Two. A second, well-behaved loss is added on the VLM side. The same action chunk that the flow expert regresses toward is also passed through a tokenizer called FAST — explained next — which compresses it into roughly thirty to sixty discrete integer tokens. A small auxiliary head hangs off the VLM and predicts those tokens via categorical cross-entropy. This loss is allowed to update the VLM. Cross-entropy on a discrete target has stationary, well-conditioned gradients; the language priors take it in stride.
That is the asymmetry. Flow gradient: action expert only. FAST cross-entropy gradient: VLM. Two gradients, two paths, by construction.
What FAST actually does.
The FAST tokenizer takes the same continuous chunk — fifty timesteps of an eighteen-dimensional action vector — and runs four transforms on it. First, a discrete cosine transform along the time axis turns each joint's trajectory into frequency-domain coefficients; for smooth motor traces almost all the energy lives in the lowest dozen frequencies. Second, those coefficients get uniformly quantized into a small set of integer bins. Third, a byte-pair-encoding pass merges the most common adjacent pairs in the integer stream, the same idea that subword text tokenizers use, exploiting the fact that motor primitives repeat. Fourth, the result is a short sequence of token ids drawn from a vocabulary of about a thousand to two thousand entries.³
FAST is a published tokenizer (Pertsch et al., arXiv 2501.09747) originally proposed for autoregressive vision-language-action models; in π₀.5 it is repurposed as an auxiliary objective during training only. The tokenizer itself was pre-trained on roughly a million robot trajectories, which is why it generalizes across embodiments.The discrete tokens are only a training target. At runtime the model never produces them — the action chunk is generated by flow matching.⁴ FAST exists in this architecture because cross-entropy on a discrete target is the well-behaved teacher the VLM needs, the same family of trick that BERT's masked language modelling and MaskGIT use in adjacent settings.
Pertsch (FAST first author), April 2025: "discrete FAST action tokenization now powers all of our pre-training in π0.5". The tokens are the pre-training signal, not the runtime output.The thesis from the index page, in mechanism: π₀.5 uses a discrete categorical objective to shape the language model during training, and a continuous flow-matching objective to act at runtime. The recipe makes π₀.5 trainable. But trainable for what?
Three or four loss terms, summed; the partition of who-can-update-what comes from the stop-gradient, not from the equation itself. Page 6 turns to what this recipe actually buys — and what it doesn't.
One-line code sketch of the gradient routing
vlm_features = vlm(image, text) # shape: [B, T_vlm, D] fast_logits = fast_aux_head(vlm_features) # gradients reach VLM loss_fast = cross_entropy(fast_logits, fast_tokens) vlm_for_expert = stop_gradient(vlm_features) # ← the load-bearing line v_pred = action_expert(vlm_for_expert, x_t, t) loss_flow = mse(v_pred, x1 - x0) loss = lambda_flow * loss_flow + lambda_fast * loss_fast + loss_lm + ...

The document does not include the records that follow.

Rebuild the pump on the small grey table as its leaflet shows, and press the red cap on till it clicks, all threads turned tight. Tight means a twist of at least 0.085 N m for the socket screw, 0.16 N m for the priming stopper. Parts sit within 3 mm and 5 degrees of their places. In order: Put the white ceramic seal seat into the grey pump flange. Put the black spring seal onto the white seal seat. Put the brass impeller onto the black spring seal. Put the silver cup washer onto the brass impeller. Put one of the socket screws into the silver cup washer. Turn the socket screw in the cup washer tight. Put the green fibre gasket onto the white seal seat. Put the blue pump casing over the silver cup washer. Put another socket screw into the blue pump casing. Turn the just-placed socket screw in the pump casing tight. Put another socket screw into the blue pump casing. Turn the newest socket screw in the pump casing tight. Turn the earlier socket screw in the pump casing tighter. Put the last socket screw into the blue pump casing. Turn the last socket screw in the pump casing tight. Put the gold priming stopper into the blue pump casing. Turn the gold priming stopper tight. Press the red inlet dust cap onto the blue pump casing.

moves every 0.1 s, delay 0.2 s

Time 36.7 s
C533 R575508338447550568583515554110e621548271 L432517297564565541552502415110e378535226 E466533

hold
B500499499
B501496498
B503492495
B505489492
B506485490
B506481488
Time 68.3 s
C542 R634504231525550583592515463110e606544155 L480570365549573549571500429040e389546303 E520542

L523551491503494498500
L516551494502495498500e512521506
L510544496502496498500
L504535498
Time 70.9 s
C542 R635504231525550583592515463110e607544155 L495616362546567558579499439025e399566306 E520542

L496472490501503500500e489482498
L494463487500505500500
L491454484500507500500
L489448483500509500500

In code, KI is one extra line: stop_gradient on the VLM features before they enter the action expert. Everything else falls out of that.
Is the FAST head doing the real work, or is the stop-gradient enough?
Per the KI paper's own ablations, removing the FAST cross-entropy auxiliary loss drops out-of-distribution performance more than removing either the stop-gradient or the heterogeneous co-training data. The stop-gradient on its own is a safety belt — it prevents corruption — but it does not by itself give the VLM an action-relevant signal. The FAST head is what teaches the VLM that some image-text inputs imply action structure.
Open question: KI ablates the choice of FAST, not the choice of discrete target. A learned VQ-VAE codebook, a wavelet quantization, or a simple binned representation might do equivalent variance-reduction work. The proven claim is "a discrete auxiliary target stabilizes the continuous generative backbone"; whether DCT-BPE specifically is the right discrete target is unsettled.